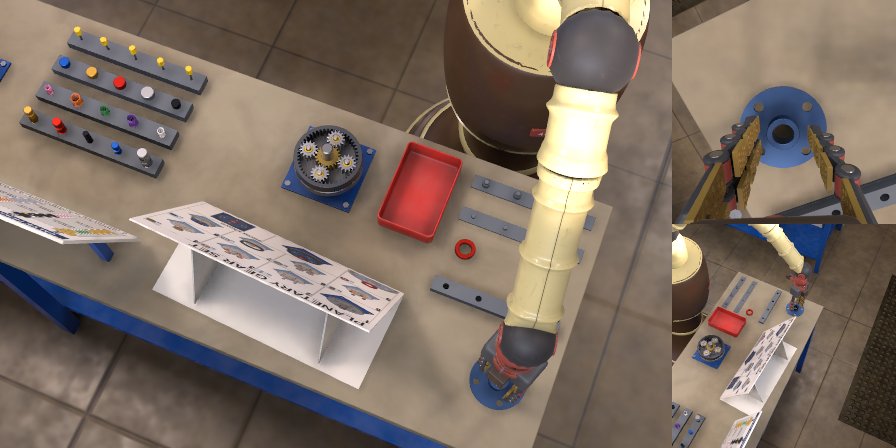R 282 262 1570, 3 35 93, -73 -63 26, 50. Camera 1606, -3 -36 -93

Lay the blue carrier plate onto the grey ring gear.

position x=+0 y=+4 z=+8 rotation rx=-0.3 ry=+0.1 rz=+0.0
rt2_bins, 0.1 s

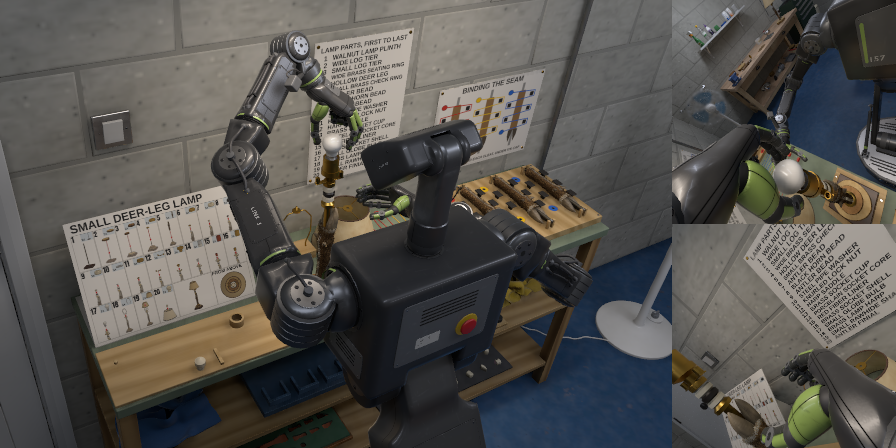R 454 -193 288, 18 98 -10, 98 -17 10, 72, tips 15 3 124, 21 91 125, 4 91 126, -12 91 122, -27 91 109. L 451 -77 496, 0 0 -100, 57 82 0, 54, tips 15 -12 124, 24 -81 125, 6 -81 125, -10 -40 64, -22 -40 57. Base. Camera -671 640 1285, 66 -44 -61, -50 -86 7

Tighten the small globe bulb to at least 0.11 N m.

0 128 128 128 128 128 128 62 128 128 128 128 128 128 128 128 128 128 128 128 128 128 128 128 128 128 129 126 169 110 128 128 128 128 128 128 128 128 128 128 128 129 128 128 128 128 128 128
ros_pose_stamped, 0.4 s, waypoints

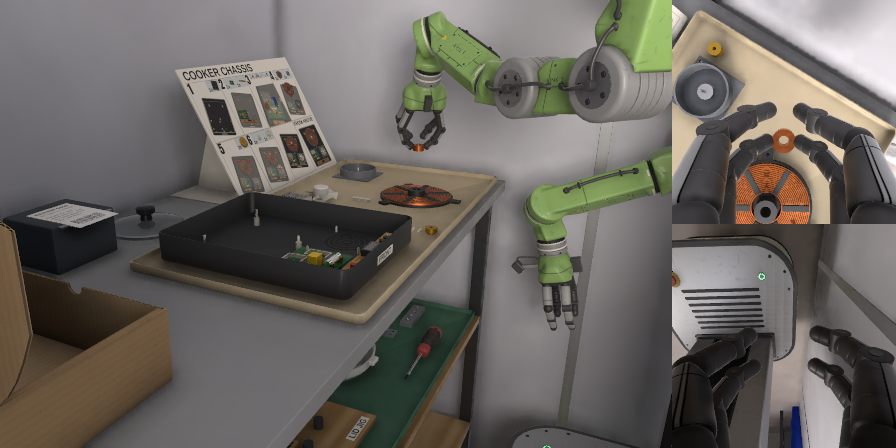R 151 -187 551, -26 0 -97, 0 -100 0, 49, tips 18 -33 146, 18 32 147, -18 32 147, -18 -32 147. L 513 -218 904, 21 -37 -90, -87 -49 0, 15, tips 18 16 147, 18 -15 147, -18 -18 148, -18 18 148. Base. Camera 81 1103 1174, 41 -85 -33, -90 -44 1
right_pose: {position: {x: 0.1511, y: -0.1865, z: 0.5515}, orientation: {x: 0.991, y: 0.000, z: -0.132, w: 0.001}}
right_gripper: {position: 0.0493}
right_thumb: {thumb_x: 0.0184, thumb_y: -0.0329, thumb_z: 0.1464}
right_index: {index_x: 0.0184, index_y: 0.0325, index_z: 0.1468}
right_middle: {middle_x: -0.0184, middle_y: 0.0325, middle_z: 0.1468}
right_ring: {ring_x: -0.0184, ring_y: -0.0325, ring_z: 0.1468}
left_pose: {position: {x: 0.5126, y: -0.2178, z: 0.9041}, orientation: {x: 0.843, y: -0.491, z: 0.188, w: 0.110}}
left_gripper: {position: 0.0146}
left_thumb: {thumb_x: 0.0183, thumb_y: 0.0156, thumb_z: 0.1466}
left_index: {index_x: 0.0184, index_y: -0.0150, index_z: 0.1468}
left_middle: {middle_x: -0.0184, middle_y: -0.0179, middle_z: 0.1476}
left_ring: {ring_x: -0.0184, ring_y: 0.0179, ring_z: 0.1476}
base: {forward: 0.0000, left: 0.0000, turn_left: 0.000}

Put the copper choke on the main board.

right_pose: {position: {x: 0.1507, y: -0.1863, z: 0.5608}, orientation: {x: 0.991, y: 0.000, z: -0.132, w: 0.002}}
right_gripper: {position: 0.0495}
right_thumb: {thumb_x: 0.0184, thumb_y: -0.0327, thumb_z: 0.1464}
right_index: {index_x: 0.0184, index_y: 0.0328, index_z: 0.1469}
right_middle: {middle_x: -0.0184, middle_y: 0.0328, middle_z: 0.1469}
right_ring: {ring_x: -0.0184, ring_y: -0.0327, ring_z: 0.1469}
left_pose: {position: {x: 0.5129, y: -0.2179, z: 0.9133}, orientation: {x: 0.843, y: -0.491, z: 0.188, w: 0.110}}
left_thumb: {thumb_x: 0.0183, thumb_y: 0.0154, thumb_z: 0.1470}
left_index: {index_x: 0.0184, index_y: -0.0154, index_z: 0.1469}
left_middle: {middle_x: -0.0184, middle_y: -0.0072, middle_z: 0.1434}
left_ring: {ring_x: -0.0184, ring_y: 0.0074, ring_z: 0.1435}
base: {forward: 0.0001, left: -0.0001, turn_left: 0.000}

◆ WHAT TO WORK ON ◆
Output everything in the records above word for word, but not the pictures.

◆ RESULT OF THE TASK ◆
R 282 262 1570, 3 35 93, -73 -63 26, 50. Camera 1606, -3 -36 -93

Lay the blue carrier plate onto the grey ring gear.

position x=+0 y=+4 z=+8 rotation rx=-0.3 ry=+0.1 rz=+0.0
rt2_bins, 0.1 s

R 454 -193 288, 18 98 -10, 98 -17 10, 72, tips 15 3 124, 21 91 125, 4 91 126, -12 91 122, -27 91 109. L 451 -77 496, 0 0 -100, 57 82 0, 54, tips 15 -12 124, 24 -81 125, 6 -81 125, -10 -40 64, -22 -40 57. Base. Camera -671 640 1285, 66 -44 -61, -50 -86 7

Tighten the small globe bulb to at least 0.11 N m.

0 128 128 128 128 128 128 62 128 128 128 128 128 128 128 128 128 128 128 128 128 128 128 128 128 128 129 126 169 110 128 128 128 128 128 128 128 128 128 128 128 129 128 128 128 128 128 128
ros_pose_stamped, 0.4 s, waypoints

R 151 -187 551, -26 0 -97, 0 -100 0, 49, tips 18 -33 146, 18 32 147, -18 32 147, -18 -32 147. L 513 -218 904, 21 -37 -90, -87 -49 0, 15, tips 18 16 147, 18 -15 147, -18 -18 148, -18 18 148. Base. Camera 81 1103 1174, 41 -85 -33, -90 -44 1
right_pose: {position: {x: 0.1511, y: -0.1865, z: 0.5515}, orientation: {x: 0.991, y: 0.000, z: -0.132, w: 0.001}}
right_gripper: {position: 0.0493}
right_thumb: {thumb_x: 0.0184, thumb_y: -0.0329, thumb_z: 0.1464}
right_index: {index_x: 0.0184, index_y: 0.0325, index_z: 0.1468}
right_middle: {middle_x: -0.0184, middle_y: 0.0325, middle_z: 0.1468}
right_ring: {ring_x: -0.0184, ring_y: -0.0325, ring_z: 0.1468}
left_pose: {position: {x: 0.5126, y: -0.2178, z: 0.9041}, orientation: {x: 0.843, y: -0.491, z: 0.188, w: 0.110}}
left_gripper: {position: 0.0146}
left_thumb: {thumb_x: 0.0183, thumb_y: 0.0156, thumb_z: 0.1466}
left_index: {index_x: 0.0184, index_y: -0.0150, index_z: 0.1468}
left_middle: {middle_x: -0.0184, middle_y: -0.0179, middle_z: 0.1476}
left_ring: {ring_x: -0.0184, ring_y: 0.0179, ring_z: 0.1476}
base: {forward: 0.0000, left: 0.0000, turn_left: 0.000}

Put the copper choke on the main board.

right_pose: {position: {x: 0.1507, y: -0.1863, z: 0.5608}, orientation: {x: 0.991, y: 0.000, z: -0.132, w: 0.002}}
right_gripper: {position: 0.0495}
right_thumb: {thumb_x: 0.0184, thumb_y: -0.0327, thumb_z: 0.1464}
right_index: {index_x: 0.0184, index_y: 0.0328, index_z: 0.1469}
right_middle: {middle_x: -0.0184, middle_y: 0.0328, middle_z: 0.1469}
right_ring: {ring_x: -0.0184, ring_y: -0.0327, ring_z: 0.1469}
left_pose: {position: {x: 0.5129, y: -0.2179, z: 0.9133}, orientation: {x: 0.843, y: -0.491, z: 0.188, w: 0.110}}
left_thumb: {thumb_x: 0.0183, thumb_y: 0.0154, thumb_z: 0.1470}
left_index: {index_x: 0.0184, index_y: -0.0154, index_z: 0.1469}
left_middle: {middle_x: -0.0184, middle_y: -0.0072, middle_z: 0.1434}
left_ring: {ring_x: -0.0184, ring_y: 0.0074, ring_z: 0.1435}
base: {forward: 0.0001, left: -0.0001, turn_left: 0.000}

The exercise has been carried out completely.